I have a data frame that is 11 rows by 17604 columns. The number of rows can vary as I change my clustering.
B42D2033/26 G02B27/2214 G02F1/133753 G02F1/133707 G02F1/1341 G02F1/1339 G02F1/133371 G02B6/005 C08G73/12 G02F1/1303 ... G06F17/30035 G06F21/629 B65B3/26 E04D13/00 G06F17/30952 G07C9/00912 F02C9/28 G06F17/28 G06F17/30964 G06F21/82
Cluster
C1 0.000000 1.000000 0.000000 0.000000 0.000000 1.000000 0.000000 0.000000 0.000000 0.000000 ... 0.000000 0.000000 0.000000 0.000000 0.000000 0.000000 0.000000 0.000000 0.000000 0.000000
C10 0.000000 3.250000 0.000000 0.000000 0.000000 0.000000 0.000000 0.000000 0.000000 0.000000 ... 0.000000 0.000000 0.000000 0.000000 0.000000 0.000000 0.000000 0.000000 0.000000 0.000000
C11 0.020619 1.149485 0.262887 0.829897 0.551546 1.030928 0.082474 1.175258 0.005155 0.216495 ... 0.005155 0.010309 0.005155 0.005155 0.005155 0.005155 0.005155 0.005155 0.005155 0.005155
C2 0.000000 1.000000 0.000000 0.000000 0.000000 0.000000 0.000000 0.000000 0.000000 0.000000 ... 0.000000 0.000000 0.000000 0.000000 0.000000 0.000000 0.000000 0.000000 0.000000 0.000000
C3 0.000000 0.000000 0.000000 0.000000 0.000000 0.000000 0.000000 0.000000 0.000000 0.000000 ... 0.000000 0.000000 0.000000 0.000000 0.000000 0.000000 0.000000 0.000000 0.000000 0.000000
C4 0.055556 13.500000 8.333333 24.555556 13.166667 26.666667 3.277778 4.222222 0.000000 2.388889 ... 0.000000 0.000000 0.000000 0.000000 0.000000 0.000000 0.000000 0.000000 0.000000 0.000000
C5 0.000000 0.750000 0.000000 0.000000 0.000000 0.500000 0.000000 0.250000 0.000000 0.000000 ... 0.000000 0.000000 0.000000 0.000000 0.000000 0.000000 0.000000 0.000000 0.000000 0.000000
C6 0.032258 3.451613 0.000000 0.000000 0.000000 0.387097 0.000000 0.064516 0.000000 0.000000 ... 0.000000 0.000000 0.000000 0.000000 0.000000 0.000000 0.000000 0.000000 0.000000 0.000000
C7 0.000000 0.000000 0.250000 0.000000 0.000000 0.250000 0.000000 0.000000 0.000000 1.500000 ... 0.000000 0.000000 0.000000 0.000000 0.000000 0.000000 0.000000 0.000000 0.000000 0.000000
C8 0.000000 0.076923 0.153846 0.346154 0.000000 0.884615 0.461538 0.192308 0.038462 0.076923 ... 0.000000 0.000000 0.000000 0.000000 0.000000 0.000000 0.000000 0.000000 0.000000 0.000000
C9 0.000000 0.000000 0.000000 0.000000 0.000000 0.000000 0.000000 0.000000 0.000000 0.000000 ... 0.000000 0.000000 0.000000 0.000000 0.000000 0.000000 0.000000 0.000000 0.000000 0.000000
I would like to produce a dictionary or Series for each cluster based on the value in the column.
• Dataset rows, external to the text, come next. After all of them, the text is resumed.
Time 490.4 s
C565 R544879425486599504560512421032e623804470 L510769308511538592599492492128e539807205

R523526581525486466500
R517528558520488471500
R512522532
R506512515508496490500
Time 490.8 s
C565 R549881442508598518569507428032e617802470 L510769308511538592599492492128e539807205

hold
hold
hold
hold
For example, all column where the value !=0
might look, in dictionary form like:
{'C1', ['G02B27/2214', 'G02F1/1339']}
How can I produce a series for each cluster row where the value is equal to 'some value' or a range of values?
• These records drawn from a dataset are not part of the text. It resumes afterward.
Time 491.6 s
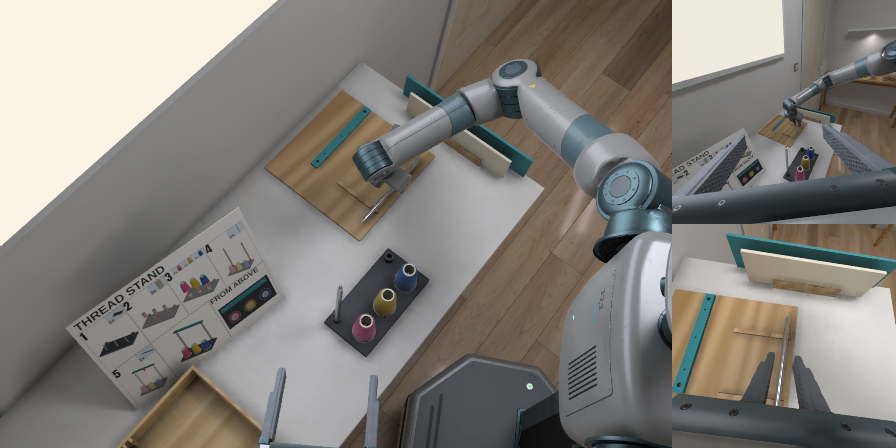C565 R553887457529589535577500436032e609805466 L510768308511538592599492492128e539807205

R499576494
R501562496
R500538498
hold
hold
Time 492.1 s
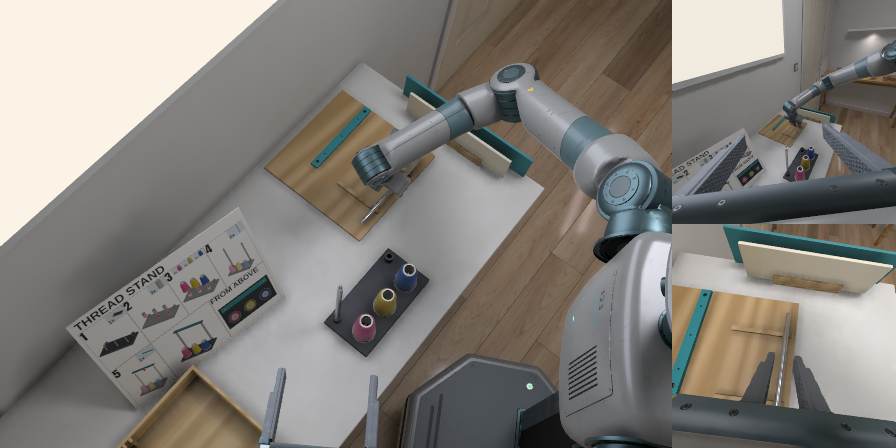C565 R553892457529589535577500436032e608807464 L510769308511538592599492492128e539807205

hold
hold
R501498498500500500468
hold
I did look at Select rows from a DataFrame based on values in a column in pandas, but that solution isn't for all columns in a row.
EDIT:
I realized that I can transpose the df
and do something like:
df_clusters.T[df_clusters.T['C1']>0]
Which returns a df
with every row where 'C1' is greater than 0. I suppose I could drop the other cluster columns, but I don't think this is the best solution.